Pre-flight check before sending a marketing email

from toolkitapi import Email

def is_safe_to_send(subject: str, body: str, threshold: float = 4.0) -> bool:
    """Return True if the email is unlikely to be flagged as spam."""
    with Email(api_key="tk_...") as email:
        result = email.spam_score(subject=subject, body=body)
    if result["score"] >= threshold:
        print(f"Spam score {result['score']}/10 — review before sending:")
        for rule in result["triggered_rules"]:
            print(f"  - {rule}")
        return False
    return True

Score a contact form submission

form-spam-score applies heuristic rules to form fields and returns a probability between 0 (ham) and 1 (spam), together with the signals that triggered the score.
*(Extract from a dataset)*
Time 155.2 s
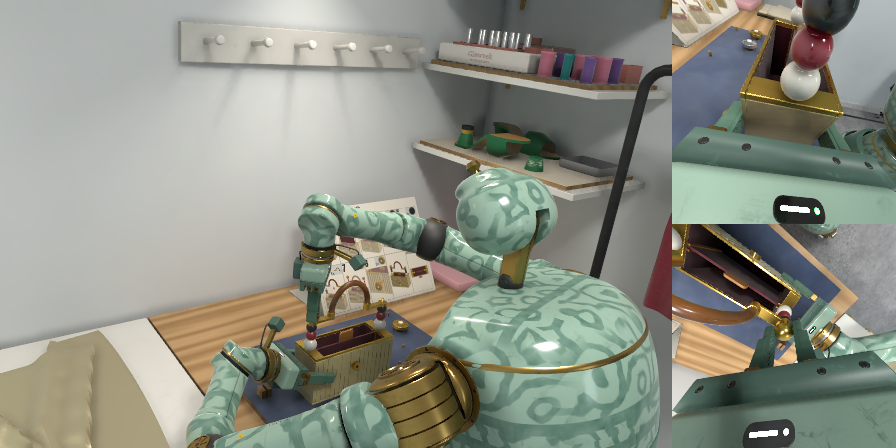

The SDK does not currently include a form_spam_score method — call the endpoint directly:

import httpx

def score_form_submission(
    name: str,
    email: str,
    body: str,
    *,
    honeypot: str = "",
    elapsed_seconds: float | None = None,
    api_key: str,
) -> dict:
    """Score a contact form submission and return the spam analysis."""
    payload = {
        "name": name,
        "email": email,
        "body": body,
        "honeypot": honeypot,
        "elapsed_seconds": elapsed_seconds,
    }
    response = httpx.post(
        "https://email.toolkitapi.io/v1/email/form-spam-score",
        json=payload,
        headers={"X-API-Key": api_key},
        timeout=10,
    )
    response.raise_for_status()
    return response.json()

Integrate form spam scoring into a contact endpoint

import httpx
from fastapi import HTTPException

SPAM_THRESHOLD = 0.65

async def handle_contact_form(
    name: str,
    email: str,
    message: str,
    honeypot: str,        # Hidden field — bots fill it, humans don't
    elapsed_seconds: float,
    api_key: str,
) -> None:
    """Submit form only if the spam score is below the threshold."""
    result = score_form_submission(
        name=name,
        email=email,
        body=message,
        honeypot=honeypot,
        elapsed_seconds=elapsed_seconds,
        api_key=api_key,
    )

    if result["score"] >= SPAM_THRESHOLD:
        signals = [s["rule"] for s in result["signals"]]
        raise HTTPException(
            status_code=422,
            detail=f"Submission flagged as spam: {', '.join(signals)}",
        )

    # ... proceed with saving/emailing the submission

Response Fields

headers response:

Field Type Description
subject string | null Email subject
from_address string | null From header value
to_address string | null To header value
date string | null Date header value
message_id string | null Message-ID header
return_path string | null Return-Path header
received_hops list Routing hops with from_host, by_host, protocol, timestamp
auth_results list {method, result, detail} for each of SPF, DKIM, DMARC, ARC
originating_ip string | null First non-internal IP in the routing chain
spoofing_risk string low, medium, or high
header_count int Total number of headers found

spam-score response:

Field Type Description
score float 0–10 spam score
verdict string ham, suspicious, or spam
triggered_rules list Rule names that contributed to the score
rule_count int Number of triggered rules

form-spam-score response:

Field Type Description
score float 0–1 spam probability
verdict string ham, suspicious, or spam
total_weight float Sum of signal weights before normalisation
signals list {rule, description, weight} for each triggered signal

form-spam-score signal rules:

Rule Description
honeypot_filled Hidden field was filled (bot indicator)
fast_submit Form submitted in under 3 seconds
spam_phrases Body contains known spam trigger phrases
excessive_urls Body contains 3 or more URLs
email_mismatch Body contains different email addresses than submitter's
excessive_caps Body has 4+ ALL-CAPS words
excessive_punctuation Body contains !!! or ???
very_short_body Body is under 10 characters
url_in_name Name field contains a URL
high_non_ascii More than 50% of body is non-ASCII characters

Tip

For contact forms, always include a honeypot field — a hidden input that real users never fill but bots do. Pass its value to form-spam-score via the honeypot field. A filled honeypot alone contributes a weight of 5.0, which typically pushes the score above the spam threshold without any other signals.